People thought she was metal, crazy, even to get rid of a perfectly functioning
arm…but you know, I can feel for her. You can’t simply anesthetize pain like
that. That thing that feels like 150 pounds has to go…after all the pain it
caused…I can imagine. And you know…she is a woman of such incredible dignity.
She is in such pain, but she never shows it. You can see it clearly in her eyes
though, but she never shows it. She is one of those people who does not believe
in causing a fuss and inviting people to gape at her. She bears the burden of
her pain with such dignity…I have to respect that.’
I
listened with awe.
‘One day, she called me over and
asked me to move her arm an inch. Every time I moved her arm, the pain was like
fire to her. I stood there and said I didn’t want to be her caregiver anymore.’
‘Why, Annie, Why?’ the old
professor burst into tears, ‘Why? Even you are
leaving me? You are the only thing closest to me like this, please don’t leave
me! You can’t handle me can you? Do
I ask you to do too much?’
‘It’s not that,
god bless your soul, ma’am!’ I said, ‘Don’t mistake me. It is this pain that I
can do nothing to help you that is affecting me.’
It was
a touching moment.
‘Any
patient—be it somebody with cancer or Alzheimer’s, is a person. And he should
be looked upon like a person. He is a person, and you should once at least try
to put yourself in his shoes. The simple act of sympathy, you know, is not so
difficult at all. You don’t need to see someone in trauma and on his death-bed
to be able to feel for him or see from his eyes.’ she said, and chewed her
lunch, as I chewed on her words.
‘True,’
I nodded.
‘Take
for instance, just today…a woman was anxiously waiting outside the OR for her
husband, he was a neuro case and they had cut open his brain. She couldn’t take
it, so she went outside the premises and started smoking a cigarette to calm
her nerves, and this insensitive lady walks by and says, ‘whatcya doin here
standin smokin like that? Don’t.’
That
woman almost had tears in her eyes and said, ‘If you knew what I was going
through, hell, you’d smoke a thousand cigarettes, so butt off.’
“ Now, if someone is legally smoking outside and if someone tells you that,
you’d better take a second and try and deduce why she is thinking like that,
maybe a lot is going on in her life, right? But this lady just can’t see from
her perspective and tries to pick on the poor ol’ woman who is so stressed and is
devastated to see her husband like that…and she chooses this moment, this
moment when she is trying to calm down to pick a fight.
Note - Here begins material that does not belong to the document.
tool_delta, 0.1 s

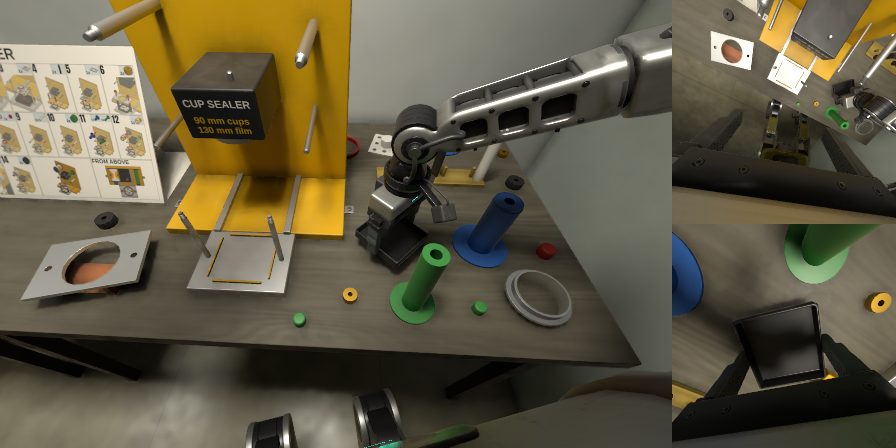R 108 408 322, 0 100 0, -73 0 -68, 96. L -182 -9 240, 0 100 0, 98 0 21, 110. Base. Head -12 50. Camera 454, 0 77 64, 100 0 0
This world is full of
morons like that. So I went up to the distraught woman and said, I did—hey, go on and have
another cigarette by all means, if it calms your nerves. Nothin’ bad’s gonna
happen, and don’t pay attention to people like that. I can understand what you
are going through. You see—people need support like that.”
It often takes just simple words to convey big things:
Nothing is going to happen. I can understand what you are going through.
Clearly, Annie knew that in her simple acts of kindness.
I was
utterly blown and I didn’t know what to say. I just stared at this wonderful
person. This world needed people like her.
It was
time to go.
‘I’m
Annie by the way,’ she shook my hand, ‘And now I’m going to go have a cigarette
some place nice, if you don’t mind. My own nerves sometimes need calming too,
you know. To work like this can be interesting, and I work long hours.’
And here she is, helping everybody out, and nobody is here to
ask her if her nerves are calm too, I thought. She was an unapplauded
kind of hero in this space. But of course, she didn’t mind that. She was
satisfied where she was, and that made her heart beautiful.
How many Annies have you seen in your life?